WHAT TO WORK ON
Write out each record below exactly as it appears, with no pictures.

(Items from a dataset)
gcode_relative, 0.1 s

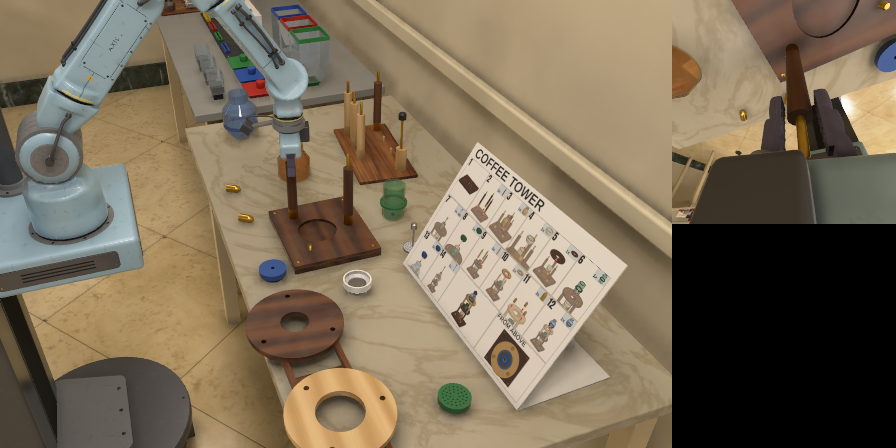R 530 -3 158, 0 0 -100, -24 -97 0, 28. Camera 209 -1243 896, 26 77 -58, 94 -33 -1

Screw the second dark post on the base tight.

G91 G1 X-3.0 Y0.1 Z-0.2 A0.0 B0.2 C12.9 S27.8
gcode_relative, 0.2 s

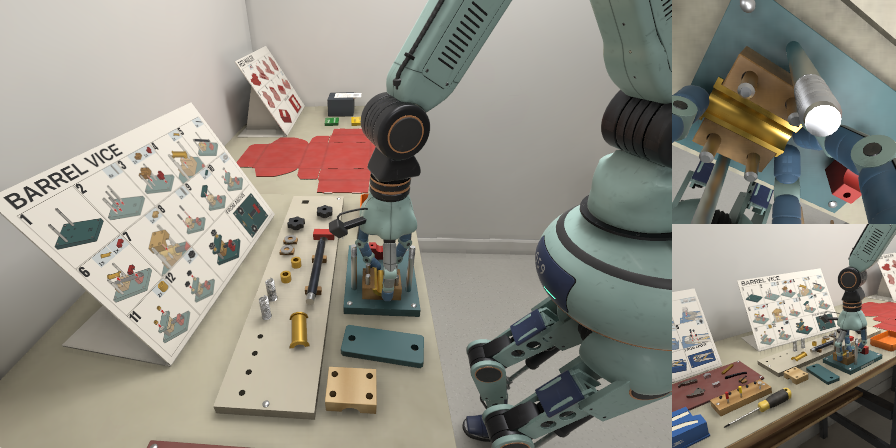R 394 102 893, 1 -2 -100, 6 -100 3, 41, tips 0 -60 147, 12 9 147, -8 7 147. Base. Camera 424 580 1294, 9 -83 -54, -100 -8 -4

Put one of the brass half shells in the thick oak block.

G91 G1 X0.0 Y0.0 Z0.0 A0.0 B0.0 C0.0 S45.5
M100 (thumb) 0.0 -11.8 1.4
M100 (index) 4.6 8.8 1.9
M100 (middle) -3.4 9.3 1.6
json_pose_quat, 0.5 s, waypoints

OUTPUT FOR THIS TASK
gcode_relative, 0.1 s

R 530 -3 158, 0 0 -100, -24 -97 0, 28. Camera 209 -1243 896, 26 77 -58, 94 -33 -1

Screw the second dark post on the base tight.

G91 G1 X-3.0 Y0.1 Z-0.2 A0.0 B0.2 C12.9 S27.8
gcode_relative, 0.2 s

R 394 102 893, 1 -2 -100, 6 -100 3, 41, tips 0 -60 147, 12 9 147, -8 7 147. Base. Camera 424 580 1294, 9 -83 -54, -100 -8 -4

Put one of the brass half shells in the thick oak block.

G91 G1 X0.0 Y0.0 Z0.0 A0.0 B0.0 C0.0 S45.5
M100 (thumb) 0.0 -11.8 1.4
M100 (index) 4.6 8.8 1.9
M100 (middle) -3.4 9.3 1.6
json_pose_quat, 0.5 s, waypoints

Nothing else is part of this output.